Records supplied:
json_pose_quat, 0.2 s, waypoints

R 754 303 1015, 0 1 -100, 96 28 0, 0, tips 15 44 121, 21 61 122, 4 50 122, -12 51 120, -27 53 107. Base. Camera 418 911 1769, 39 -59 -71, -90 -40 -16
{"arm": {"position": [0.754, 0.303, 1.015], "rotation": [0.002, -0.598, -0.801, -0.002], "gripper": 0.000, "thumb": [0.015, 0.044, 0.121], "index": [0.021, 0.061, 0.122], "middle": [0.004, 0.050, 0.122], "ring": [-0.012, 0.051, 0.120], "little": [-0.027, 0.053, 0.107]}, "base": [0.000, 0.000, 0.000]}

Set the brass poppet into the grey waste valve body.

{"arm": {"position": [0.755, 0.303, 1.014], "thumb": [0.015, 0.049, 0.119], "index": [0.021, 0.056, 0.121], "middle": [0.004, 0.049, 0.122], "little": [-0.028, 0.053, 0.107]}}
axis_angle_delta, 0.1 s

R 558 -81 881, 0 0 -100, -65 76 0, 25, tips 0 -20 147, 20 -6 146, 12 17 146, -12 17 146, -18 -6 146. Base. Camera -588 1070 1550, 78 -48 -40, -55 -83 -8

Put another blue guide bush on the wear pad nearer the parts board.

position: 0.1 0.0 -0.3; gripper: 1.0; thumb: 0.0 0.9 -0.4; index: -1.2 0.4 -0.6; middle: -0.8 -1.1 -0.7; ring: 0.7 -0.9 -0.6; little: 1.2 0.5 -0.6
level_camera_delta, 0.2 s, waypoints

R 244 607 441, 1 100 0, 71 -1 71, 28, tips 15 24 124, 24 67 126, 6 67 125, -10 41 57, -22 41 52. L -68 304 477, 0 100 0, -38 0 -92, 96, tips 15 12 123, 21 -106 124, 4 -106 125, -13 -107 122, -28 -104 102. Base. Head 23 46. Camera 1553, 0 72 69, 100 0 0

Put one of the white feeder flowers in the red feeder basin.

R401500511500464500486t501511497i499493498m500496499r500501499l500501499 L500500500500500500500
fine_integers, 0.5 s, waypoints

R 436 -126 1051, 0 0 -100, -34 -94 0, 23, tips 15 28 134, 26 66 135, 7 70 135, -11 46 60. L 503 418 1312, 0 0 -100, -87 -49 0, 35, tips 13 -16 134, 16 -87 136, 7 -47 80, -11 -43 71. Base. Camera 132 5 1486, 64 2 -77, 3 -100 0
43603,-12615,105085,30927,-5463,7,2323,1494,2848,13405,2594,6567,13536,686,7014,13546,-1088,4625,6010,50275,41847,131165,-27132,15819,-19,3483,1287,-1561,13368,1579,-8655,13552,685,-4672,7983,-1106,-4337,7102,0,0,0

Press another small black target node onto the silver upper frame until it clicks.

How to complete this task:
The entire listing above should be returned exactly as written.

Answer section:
json_pose_quat, 0.2 s, waypoints

R 754 303 1015, 0 1 -100, 96 28 0, 0, tips 15 44 121, 21 61 122, 4 50 122, -12 51 120, -27 53 107. Base. Camera 418 911 1769, 39 -59 -71, -90 -40 -16
{"arm": {"position": [0.754, 0.303, 1.015], "rotation": [0.002, -0.598, -0.801, -0.002], "gripper": 0.000, "thumb": [0.015, 0.044, 0.121], "index": [0.021, 0.061, 0.122], "middle": [0.004, 0.050, 0.122], "ring": [-0.012, 0.051, 0.120], "little": [-0.027, 0.053, 0.107]}, "base": [0.000, 0.000, 0.000]}

Set the brass poppet into the grey waste valve body.

{"arm": {"position": [0.755, 0.303, 1.014], "thumb": [0.015, 0.049, 0.119], "index": [0.021, 0.056, 0.121], "middle": [0.004, 0.049, 0.122], "little": [-0.028, 0.053, 0.107]}}
axis_angle_delta, 0.1 s

R 558 -81 881, 0 0 -100, -65 76 0, 25, tips 0 -20 147, 20 -6 146, 12 17 146, -12 17 146, -18 -6 146. Base. Camera -588 1070 1550, 78 -48 -40, -55 -83 -8

Put another blue guide bush on the wear pad nearer the parts board.

position: 0.1 0.0 -0.3; gripper: 1.0; thumb: 0.0 0.9 -0.4; index: -1.2 0.4 -0.6; middle: -0.8 -1.1 -0.7; ring: 0.7 -0.9 -0.6; little: 1.2 0.5 -0.6
level_camera_delta, 0.2 s, waypoints

R 244 607 441, 1 100 0, 71 -1 71, 28, tips 15 24 124, 24 67 126, 6 67 125, -10 41 57, -22 41 52. L -68 304 477, 0 100 0, -38 0 -92, 96, tips 15 12 123, 21 -106 124, 4 -106 125, -13 -107 122, -28 -104 102. Base. Head 23 46. Camera 1553, 0 72 69, 100 0 0

Put one of the white feeder flowers in the red feeder basin.

R401500511500464500486t501511497i499493498m500496499r500501499l500501499 L500500500500500500500
fine_integers, 0.5 s, waypoints

R 436 -126 1051, 0 0 -100, -34 -94 0, 23, tips 15 28 134, 26 66 135, 7 70 135, -11 46 60. L 503 418 1312, 0 0 -100, -87 -49 0, 35, tips 13 -16 134, 16 -87 136, 7 -47 80, -11 -43 71. Base. Camera 132 5 1486, 64 2 -77, 3 -100 0
43603,-12615,105085,30927,-5463,7,2323,1494,2848,13405,2594,6567,13536,686,7014,13546,-1088,4625,6010,50275,41847,131165,-27132,15819,-19,3483,1287,-1561,13368,1579,-8655,13552,685,-4672,7983,-1106,-4337,7102,0,0,0

Press another small black target node onto the silver upper frame until it clicks.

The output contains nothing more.